I have the task to make a function which takes a path to a directory, reads a lot of .csv files and returns a data.frame with the number of complete cases for each file in the form:
## id nobs
## 1 2 1041
## 2 4 474
## 3 8 192
## 4 10 148
## 5 12 96
I have the following solution (function signature is given):
complete <- function(directory, id = 1:332) {
myFiles <- list.files(path=directory,pattern=".csv",recursive=T,full.names=T)
data <- lapply(myFiles[id],read.csv)
frame <- do.call("rbind",data)
frame <- frame[complete.cases(frame),]
frame$ID <- factor(frame$ID, ordered=T)
by <- by(frame,frame$ID,nrow,simplify=F)
complete <- data.frame(id=names(by),nobs=unlist(by))
return(complete)
}
That gives me the correct output, except one situtation. If the function call is something like complete(directory, 30:25)

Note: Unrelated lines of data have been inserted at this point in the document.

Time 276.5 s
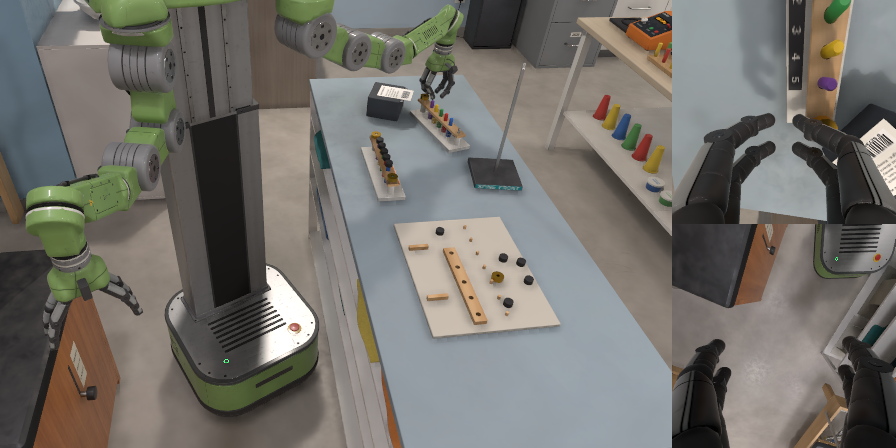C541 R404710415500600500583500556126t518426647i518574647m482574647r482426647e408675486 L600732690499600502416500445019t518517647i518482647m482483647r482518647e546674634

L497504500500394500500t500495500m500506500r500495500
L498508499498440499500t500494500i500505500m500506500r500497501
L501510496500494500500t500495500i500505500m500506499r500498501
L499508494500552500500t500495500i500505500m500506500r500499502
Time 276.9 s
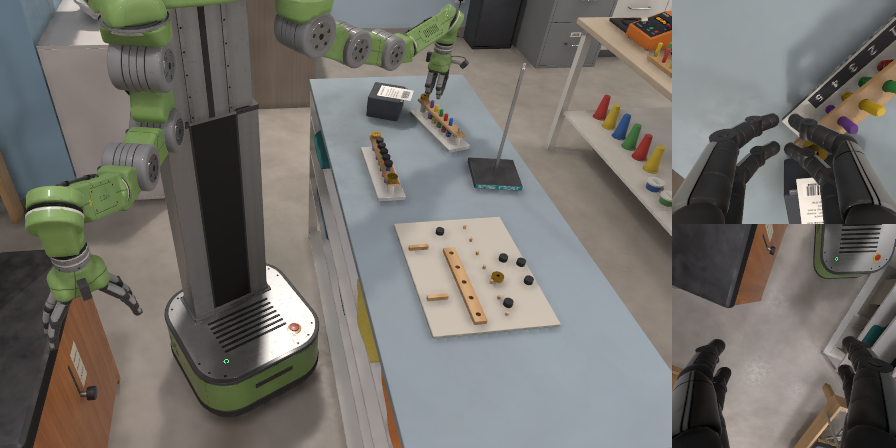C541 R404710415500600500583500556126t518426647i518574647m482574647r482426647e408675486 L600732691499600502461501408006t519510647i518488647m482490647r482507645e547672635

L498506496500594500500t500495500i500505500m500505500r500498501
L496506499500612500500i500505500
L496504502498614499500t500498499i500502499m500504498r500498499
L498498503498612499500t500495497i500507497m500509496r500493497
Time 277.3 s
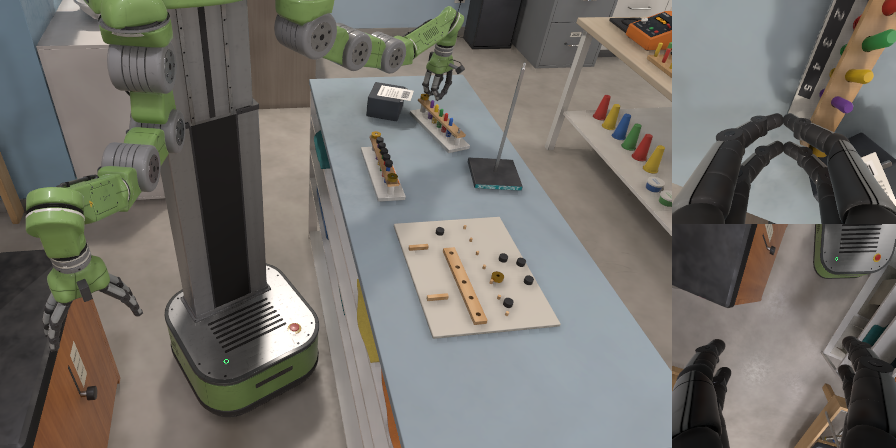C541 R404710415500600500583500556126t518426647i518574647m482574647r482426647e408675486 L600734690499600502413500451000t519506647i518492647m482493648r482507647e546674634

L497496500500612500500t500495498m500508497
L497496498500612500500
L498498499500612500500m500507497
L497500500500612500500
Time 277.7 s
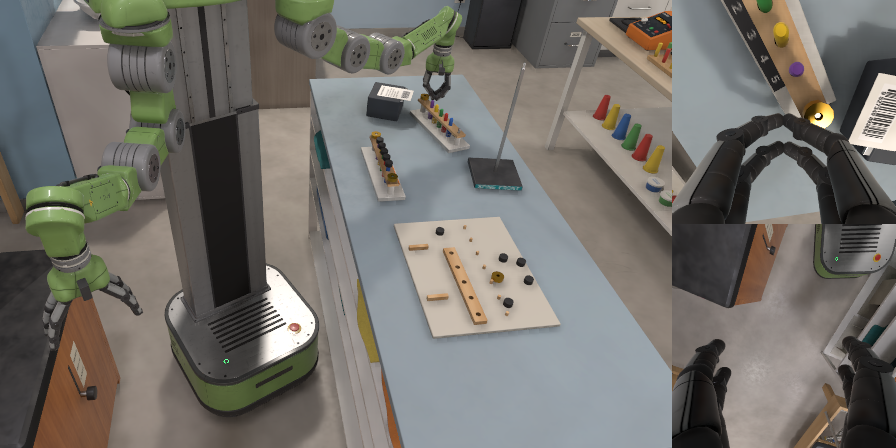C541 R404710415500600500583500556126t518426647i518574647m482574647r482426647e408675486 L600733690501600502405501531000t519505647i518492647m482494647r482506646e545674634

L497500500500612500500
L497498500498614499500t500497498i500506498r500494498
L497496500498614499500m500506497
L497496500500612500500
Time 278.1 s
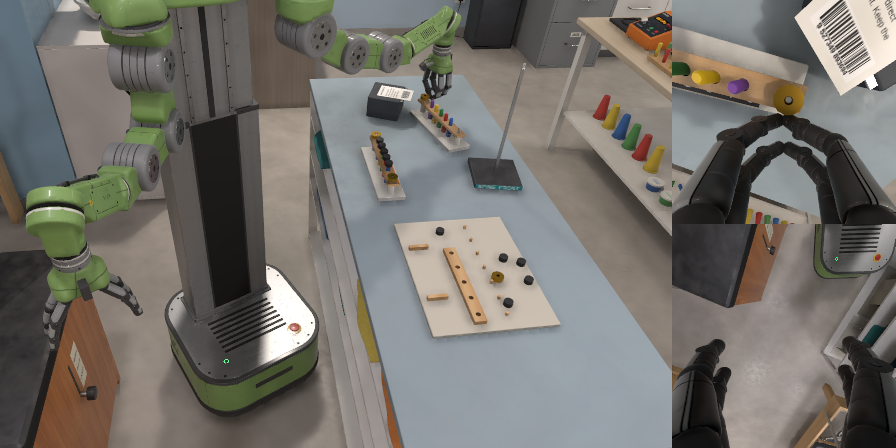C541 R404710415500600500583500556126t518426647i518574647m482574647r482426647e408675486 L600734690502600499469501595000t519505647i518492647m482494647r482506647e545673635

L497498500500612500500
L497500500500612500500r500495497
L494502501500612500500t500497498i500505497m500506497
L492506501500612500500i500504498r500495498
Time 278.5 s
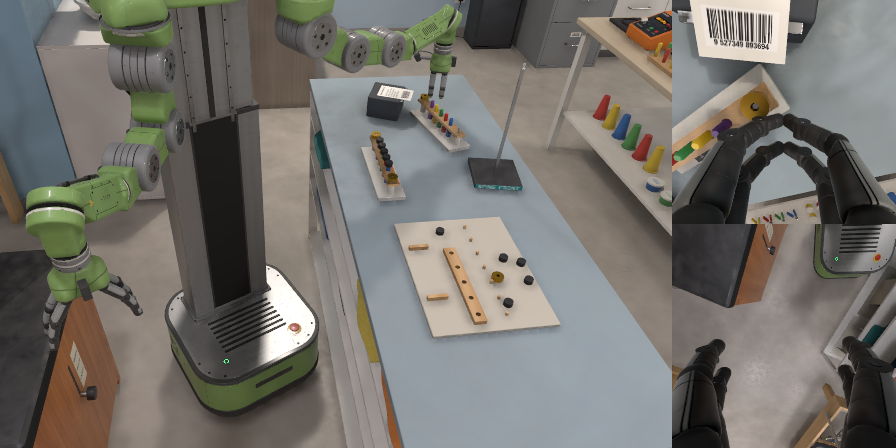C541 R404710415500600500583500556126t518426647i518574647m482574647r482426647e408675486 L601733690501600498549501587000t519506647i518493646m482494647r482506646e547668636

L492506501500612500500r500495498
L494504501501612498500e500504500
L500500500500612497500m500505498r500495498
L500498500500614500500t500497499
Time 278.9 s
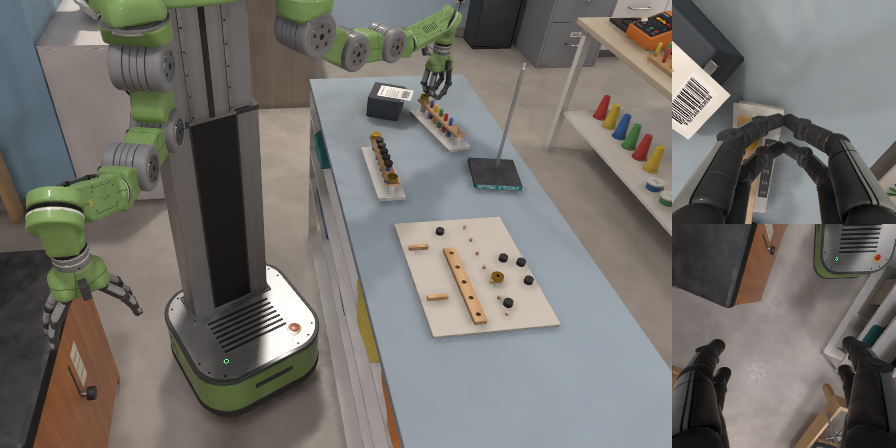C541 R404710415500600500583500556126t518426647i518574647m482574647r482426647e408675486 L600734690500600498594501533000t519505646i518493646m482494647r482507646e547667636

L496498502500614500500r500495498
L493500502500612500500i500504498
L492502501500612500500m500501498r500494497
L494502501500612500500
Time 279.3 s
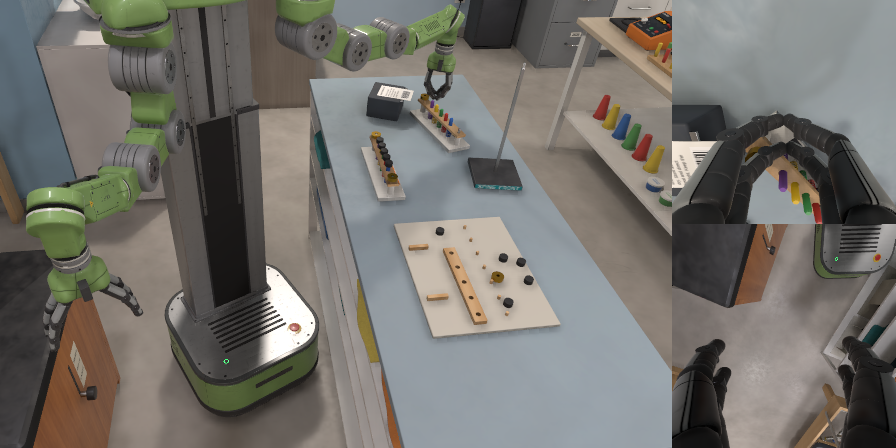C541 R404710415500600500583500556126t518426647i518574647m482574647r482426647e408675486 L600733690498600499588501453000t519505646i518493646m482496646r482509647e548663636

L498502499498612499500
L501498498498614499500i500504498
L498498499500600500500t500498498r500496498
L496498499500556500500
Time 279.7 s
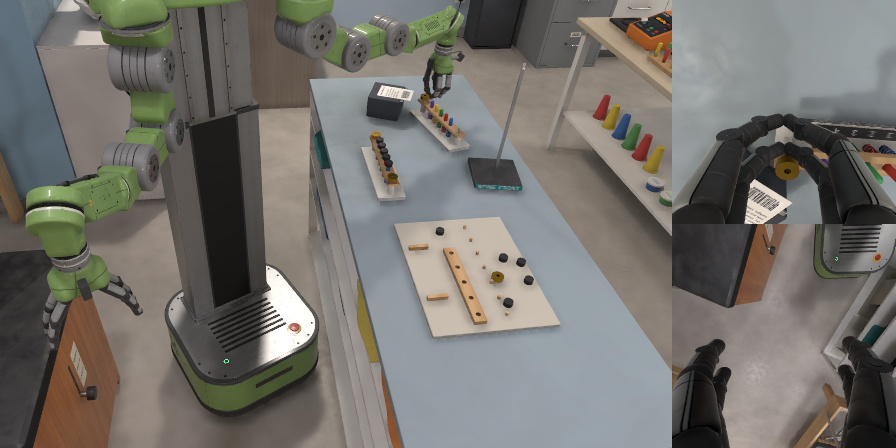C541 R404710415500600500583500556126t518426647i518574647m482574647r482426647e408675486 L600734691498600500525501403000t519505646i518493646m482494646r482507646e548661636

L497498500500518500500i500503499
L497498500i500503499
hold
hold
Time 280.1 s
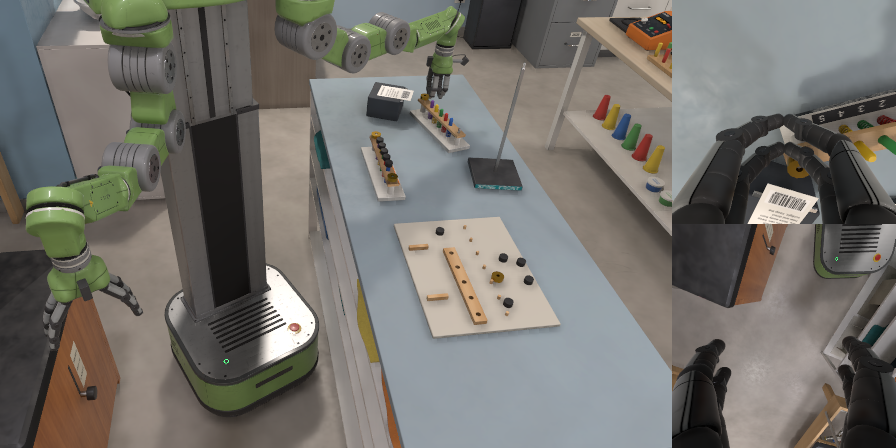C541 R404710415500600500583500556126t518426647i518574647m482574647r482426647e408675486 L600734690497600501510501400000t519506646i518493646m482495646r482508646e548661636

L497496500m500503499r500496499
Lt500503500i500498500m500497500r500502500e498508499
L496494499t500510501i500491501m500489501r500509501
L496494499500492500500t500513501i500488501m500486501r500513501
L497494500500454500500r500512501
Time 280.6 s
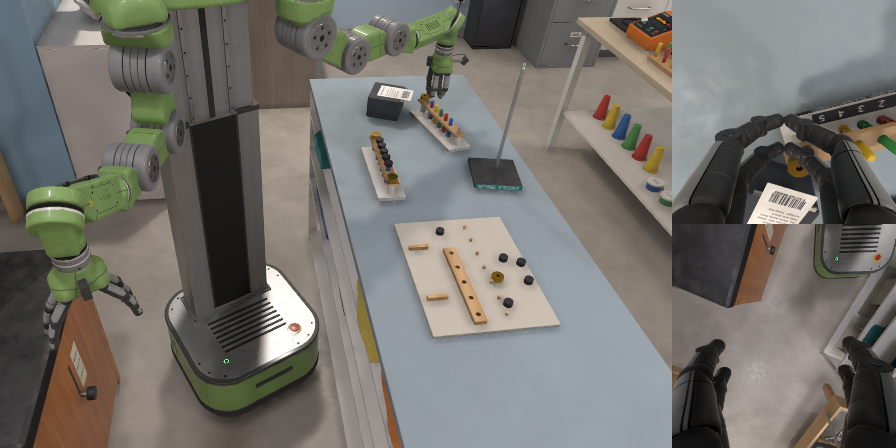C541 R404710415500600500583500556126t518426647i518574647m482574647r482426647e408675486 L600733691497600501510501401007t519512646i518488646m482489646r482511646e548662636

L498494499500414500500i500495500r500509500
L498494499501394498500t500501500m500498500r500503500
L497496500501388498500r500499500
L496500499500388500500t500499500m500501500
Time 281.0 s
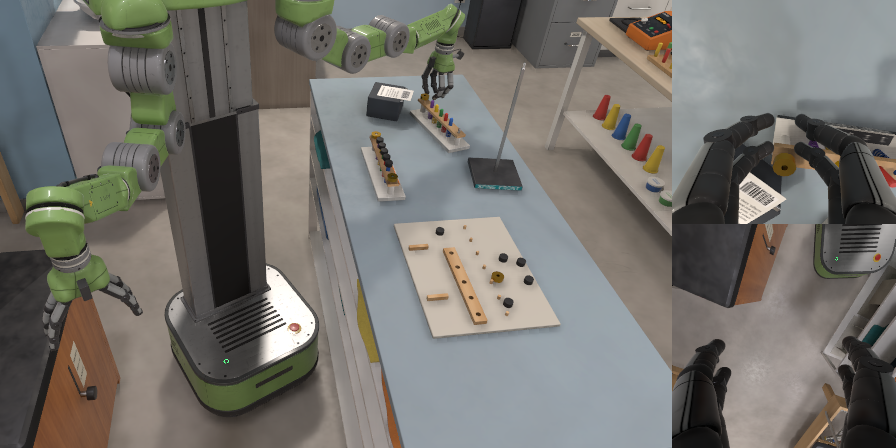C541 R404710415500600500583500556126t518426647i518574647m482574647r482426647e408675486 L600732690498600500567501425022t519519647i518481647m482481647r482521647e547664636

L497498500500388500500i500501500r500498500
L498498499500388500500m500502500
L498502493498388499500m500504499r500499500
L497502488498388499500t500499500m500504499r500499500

it's expected, that the order of the data.frame column id
is preserved (here 30,29, etc.). But that fails because by
is sorting the output list by factors. Is there a better solution for my problem (using standard packages)? Or can I inhibit the ordering?
I don't think that ordered=
parameter is doing what you think it is. When you set ordered=T
it creates an ordered factor which is analogous to an ordinal variable where as a regular factor behaves more like a categorical variable. It does not assume the vector is already ordered nor does it affect the sorting of the vector in any way.
If you want to specify a given order, you must use
frame$ID <- factor(frame$ID, levels=unique(frame$ID))
and then by
should behave as expected.